To test the KVM machine check execution path, KVM wants to inject the
machine check in the context of vcpu instead of the context of the process
of MCE injection. Wire up the MCE injection framework for KVM to trigger
MCE in the vcpu context.
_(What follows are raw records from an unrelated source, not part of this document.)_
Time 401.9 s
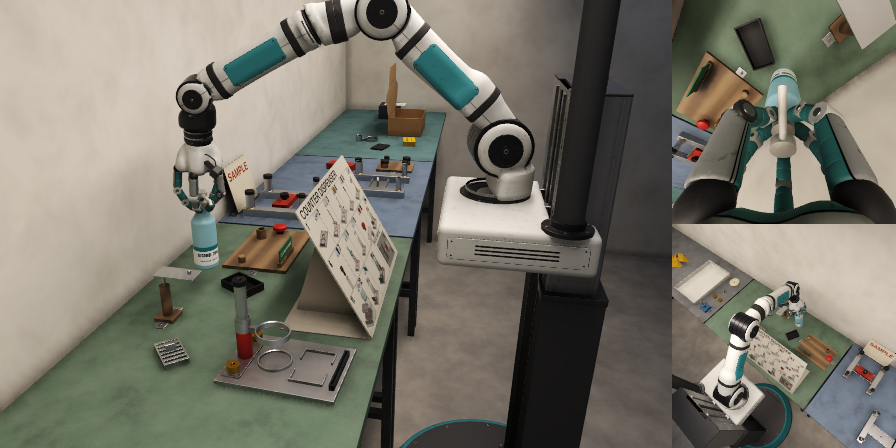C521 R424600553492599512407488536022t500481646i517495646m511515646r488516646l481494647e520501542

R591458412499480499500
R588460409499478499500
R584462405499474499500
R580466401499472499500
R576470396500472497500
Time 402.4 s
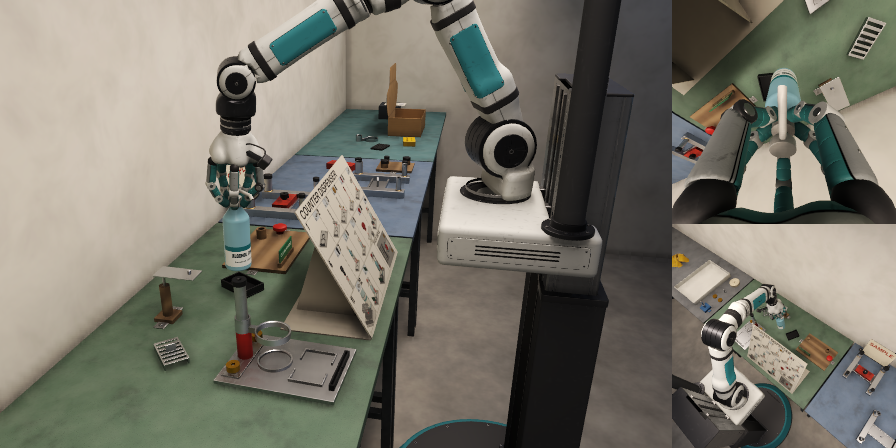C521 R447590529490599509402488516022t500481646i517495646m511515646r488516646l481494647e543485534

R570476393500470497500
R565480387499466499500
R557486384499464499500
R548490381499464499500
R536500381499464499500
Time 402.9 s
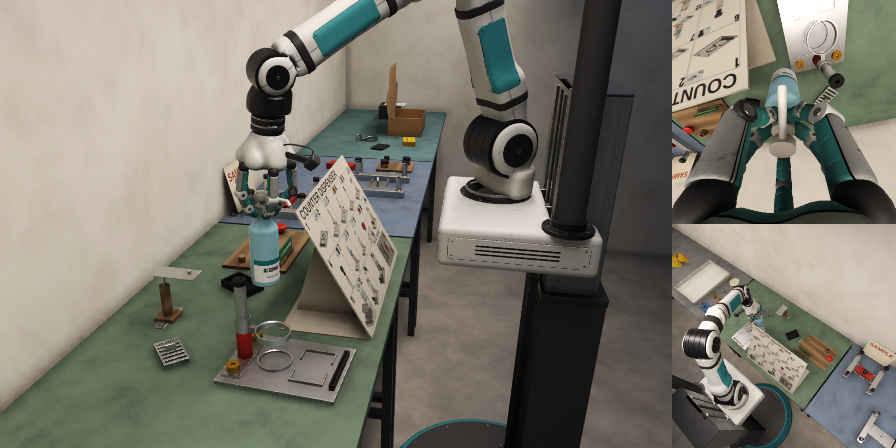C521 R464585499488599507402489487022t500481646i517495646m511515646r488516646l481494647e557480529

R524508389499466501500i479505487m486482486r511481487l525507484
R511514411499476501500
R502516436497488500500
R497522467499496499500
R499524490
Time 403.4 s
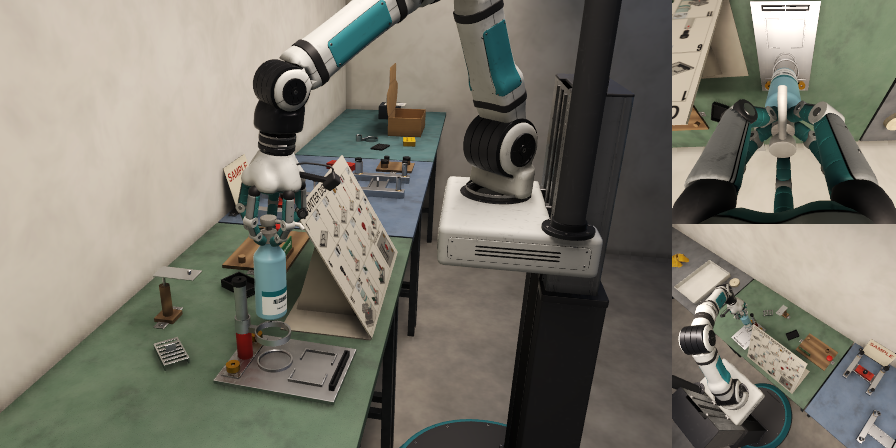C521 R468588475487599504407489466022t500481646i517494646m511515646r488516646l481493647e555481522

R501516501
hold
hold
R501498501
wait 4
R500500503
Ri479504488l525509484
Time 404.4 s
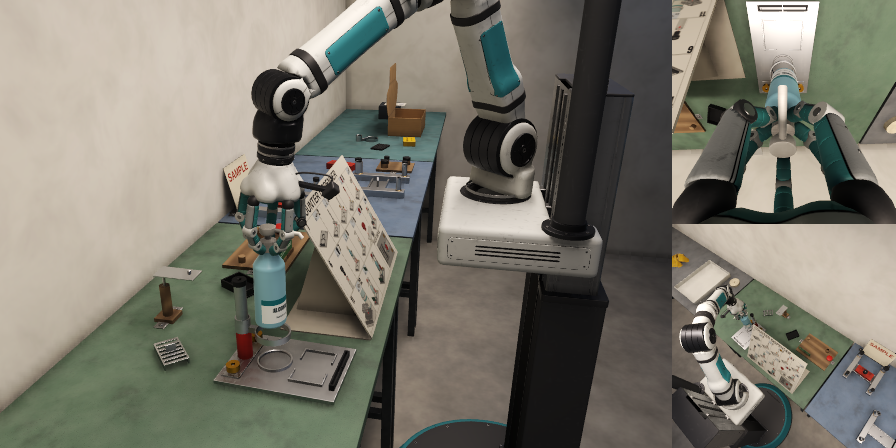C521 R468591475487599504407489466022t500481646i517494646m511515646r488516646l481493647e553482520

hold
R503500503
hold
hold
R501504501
Add a kvm vcpu debugfs entry for an operator to
tell KVM to inject MCE.
The operation flow is as follows:
- Set notrigger to 1 to tell the x86 MCE injector to suppress it from
injecting machine check.
echo 1 > /sys/kernel/debug/mce-inject/notrigger
- Set MCE parameters via x86 MCE injector debugfs
/sys/kernel/debug/mce-inject/{addr, bank, flags, mcgstatus, misc, status}
- Tell KVM to inject MCE
echo 1 > /sys/kernel/debug/kvm/<pid>-<vm-fd>/vcpu<vcpuid>/mce-inject
Signed-off-by: Isaku Yamahata <[email protected]>
---
arch/x86/include/asm/kvm_host.h | 1 +
arch/x86/kvm/debugfs.c | 22 ++++++++++++++++++++++
arch/x86/kvm/x86.c | 14 ++++++++++++++
3 files changed, 37 insertions(+)
diff --git a/arch/x86/include/asm/kvm_host.h b/arch/x86/include/asm/kvm_host.h
index 17715cb8731d..9286f3d02f30 100644
--- a/arch/x86/include/asm/kvm_host.h
+++ b/arch/x86/include/asm/kvm_host.h
@@ -113,6 +113,7 @@
KVM_ARCH_REQ_FLAGS(31, KVM_REQUEST_WAIT | KVM_REQUEST_NO_WAKEUP)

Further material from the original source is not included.